Sou péssimo em datas, assim não saberia dizer se comprei o disco de Guilherme (então, eu já trabalhava e podia me dar a tais luxos) antes ou depois de ela ir embora, o fato é que, se a Melô do Papel embalou meus dias felizes, as pungentes canções desse disco vieram a embalar meus dias tristes. Mas não se trata de figurinha repetida, NÃO! Cada musa merece sua(s) música(s); portanto, não foram aquelas que embalaram minha relação platônica com Carla as que eu ouvia nessa nova fase. Agora, eu descobria outras pérolas do disco, como Você Faz a Moda ("Eu andava à sua procura/ Incapaz de te inventar/ Mas qualquer hora é hora/ Põe tudo pra fora/ Eu quero escutar"), Férias de Verão – obviamente – ("Em que praia abandonada eu te achei/ Em que beira de estrada te deixei/ Em que ano do colégio te conheci/ Em que férias de verão te esqueci/ Logo na primeira tarde eu te amei/ Logo na manhã seguinte te odiei/ Pelas ruas da cidade eu te segui/ Mas na forte tempestade eu te perdi")...
... Mas tinha mais: chorei muito ouvindo Estrela Sensual ("Eu me apaixonei/ Sem sequer pensar/ Em me guardar/ De você/ Foi tudo sem querer/ Como sempre/ Ninguém pode prever/ Eu nem buscava alguém/ A fim de repartir/ Uma ilusão/ Ansiedade/ Só um pouquinho de paz/ E agora/ Viver é bom demais/ Você é minha estrela sensual/ Seu olhar é um sinal de esperança/ Eu te entendo tanto/ Você é minha estrela sensual/ Seu calor é o mais intenso/ Seu limite é o mais distante céu") e Gaivotas ("Gosto/ Quando o vento bate no meu rosto/ Liberdade é assim/ Num simples gesto de carinho/ Gosto/ Como o sol se espalha em nossos corpos/ Um verão nos trópicos/ É quente o nosso ninho/ Gaivotas pelo céu/ Tesouros que a gente cria [...]"), mas o disco ainda tinha duas fodonas: Brincar de Viver (anteriormente gravada por Bethânia) e a nervosa Olhos Vermelhos (veja o clipe abaixo), mas pra mim todas desse disco são clássicos particulares meus.

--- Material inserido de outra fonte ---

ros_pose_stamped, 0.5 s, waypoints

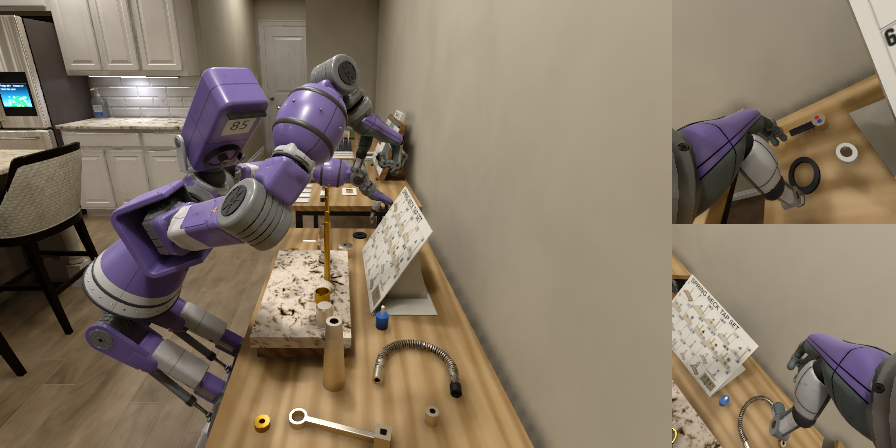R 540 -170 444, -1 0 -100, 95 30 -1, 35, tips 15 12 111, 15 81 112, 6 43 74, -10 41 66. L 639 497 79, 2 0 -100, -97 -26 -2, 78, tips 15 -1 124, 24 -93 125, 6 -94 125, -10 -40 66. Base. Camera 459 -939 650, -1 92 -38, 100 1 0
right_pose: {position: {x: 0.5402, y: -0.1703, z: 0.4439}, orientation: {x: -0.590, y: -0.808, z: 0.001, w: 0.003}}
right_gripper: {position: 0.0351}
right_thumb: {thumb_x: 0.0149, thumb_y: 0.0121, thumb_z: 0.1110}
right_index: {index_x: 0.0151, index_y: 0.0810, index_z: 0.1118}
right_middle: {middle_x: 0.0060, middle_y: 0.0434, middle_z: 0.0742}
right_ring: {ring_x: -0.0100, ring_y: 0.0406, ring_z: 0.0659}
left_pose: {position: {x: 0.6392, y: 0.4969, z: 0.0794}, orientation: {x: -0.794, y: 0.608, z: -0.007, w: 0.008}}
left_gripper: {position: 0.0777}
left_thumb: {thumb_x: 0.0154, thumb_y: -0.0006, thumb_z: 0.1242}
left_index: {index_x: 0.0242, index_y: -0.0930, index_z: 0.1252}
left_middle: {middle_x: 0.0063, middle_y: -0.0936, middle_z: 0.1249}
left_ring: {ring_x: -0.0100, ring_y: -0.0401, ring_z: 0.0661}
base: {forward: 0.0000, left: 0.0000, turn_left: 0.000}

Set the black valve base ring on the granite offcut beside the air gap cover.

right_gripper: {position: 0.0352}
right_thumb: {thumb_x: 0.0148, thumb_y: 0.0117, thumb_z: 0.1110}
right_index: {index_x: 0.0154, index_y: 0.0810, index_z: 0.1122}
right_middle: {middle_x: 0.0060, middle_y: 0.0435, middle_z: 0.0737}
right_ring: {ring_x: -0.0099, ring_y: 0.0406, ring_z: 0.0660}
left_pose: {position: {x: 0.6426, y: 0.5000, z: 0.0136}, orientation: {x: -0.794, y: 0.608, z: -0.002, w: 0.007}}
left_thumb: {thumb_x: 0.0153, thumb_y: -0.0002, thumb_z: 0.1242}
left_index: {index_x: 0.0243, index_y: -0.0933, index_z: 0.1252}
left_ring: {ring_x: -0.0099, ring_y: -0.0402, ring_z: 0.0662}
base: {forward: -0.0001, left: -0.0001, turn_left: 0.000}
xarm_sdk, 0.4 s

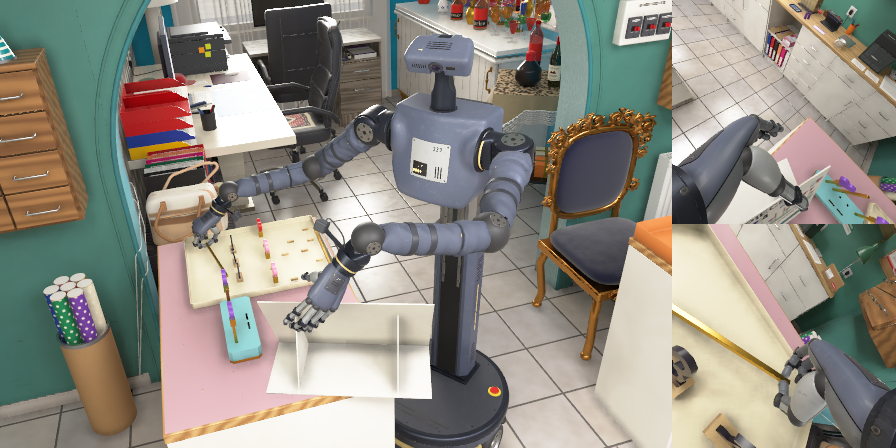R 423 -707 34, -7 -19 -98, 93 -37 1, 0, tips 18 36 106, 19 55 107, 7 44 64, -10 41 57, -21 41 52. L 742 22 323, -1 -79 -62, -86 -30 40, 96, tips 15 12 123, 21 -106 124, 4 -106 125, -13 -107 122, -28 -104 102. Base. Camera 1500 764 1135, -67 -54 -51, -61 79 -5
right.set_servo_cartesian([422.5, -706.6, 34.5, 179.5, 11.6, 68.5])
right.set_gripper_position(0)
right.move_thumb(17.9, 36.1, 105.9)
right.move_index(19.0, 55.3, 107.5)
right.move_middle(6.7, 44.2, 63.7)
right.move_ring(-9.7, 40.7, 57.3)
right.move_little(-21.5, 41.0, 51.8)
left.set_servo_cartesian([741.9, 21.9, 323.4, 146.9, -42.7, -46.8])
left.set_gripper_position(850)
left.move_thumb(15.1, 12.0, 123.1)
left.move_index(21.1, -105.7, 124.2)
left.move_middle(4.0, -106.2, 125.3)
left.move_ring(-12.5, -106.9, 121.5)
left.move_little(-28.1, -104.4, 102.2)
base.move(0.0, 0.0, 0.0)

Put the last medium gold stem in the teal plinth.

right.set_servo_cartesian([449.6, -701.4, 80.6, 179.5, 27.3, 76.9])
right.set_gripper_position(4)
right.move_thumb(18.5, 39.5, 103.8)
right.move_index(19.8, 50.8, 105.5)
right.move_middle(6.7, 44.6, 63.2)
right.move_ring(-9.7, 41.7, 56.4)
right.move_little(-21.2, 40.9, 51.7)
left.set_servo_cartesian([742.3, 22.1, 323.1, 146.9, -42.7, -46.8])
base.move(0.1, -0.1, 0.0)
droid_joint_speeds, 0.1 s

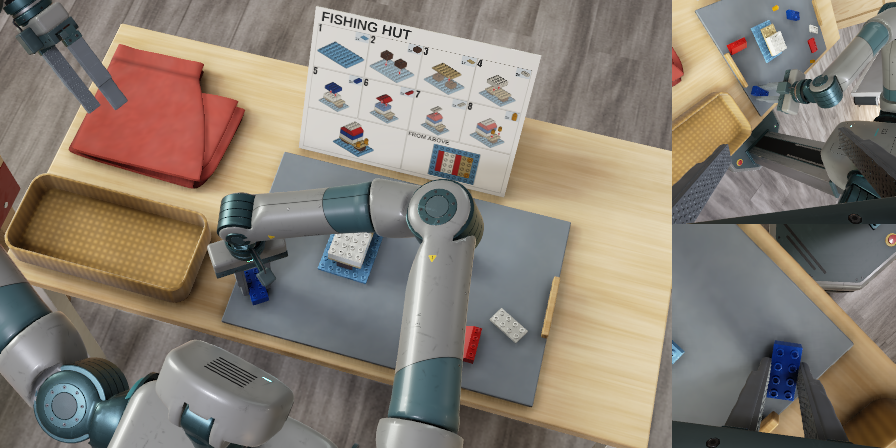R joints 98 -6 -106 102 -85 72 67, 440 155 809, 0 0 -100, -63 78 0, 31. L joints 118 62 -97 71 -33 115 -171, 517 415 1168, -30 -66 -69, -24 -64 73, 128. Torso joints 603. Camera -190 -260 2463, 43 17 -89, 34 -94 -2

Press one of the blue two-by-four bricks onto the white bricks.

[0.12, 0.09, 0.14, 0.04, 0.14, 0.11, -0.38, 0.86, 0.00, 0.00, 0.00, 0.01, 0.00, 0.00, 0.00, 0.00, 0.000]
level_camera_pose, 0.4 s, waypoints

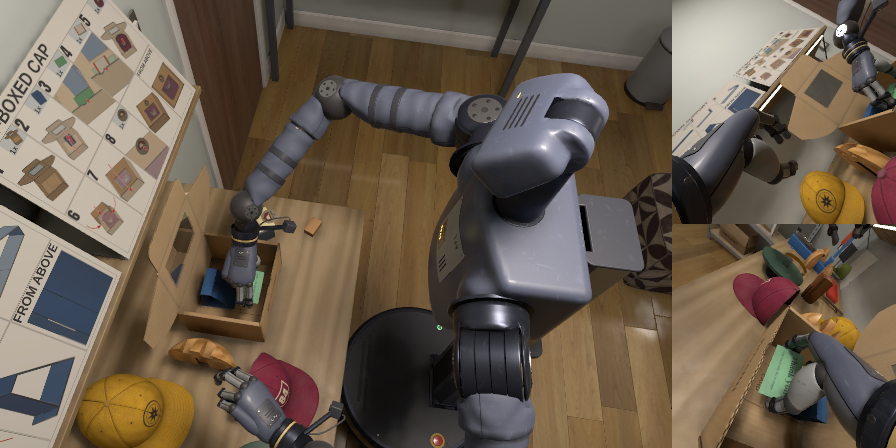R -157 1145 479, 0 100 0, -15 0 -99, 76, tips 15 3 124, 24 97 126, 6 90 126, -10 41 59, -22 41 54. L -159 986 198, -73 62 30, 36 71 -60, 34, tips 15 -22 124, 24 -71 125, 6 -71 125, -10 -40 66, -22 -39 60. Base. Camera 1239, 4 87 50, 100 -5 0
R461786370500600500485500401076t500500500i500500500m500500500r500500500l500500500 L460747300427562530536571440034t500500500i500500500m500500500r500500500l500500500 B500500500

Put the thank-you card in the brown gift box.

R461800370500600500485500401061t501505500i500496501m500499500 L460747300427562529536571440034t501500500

Muitos anos depois, em Avaré (SP), emocionei-me muito assistindo a um show de Guilherme, que encerrava um festival que concedeu o primeiro lugar a uma canção minha e de Kana. E foi redentor receber o prêmio das mãos dele e lhe dar um abraço que abarcava um passado que ainda hoje segue vivo dentro de mim por meio das canções de seu lindo Despertar. Valeu, Guilherme, te amo!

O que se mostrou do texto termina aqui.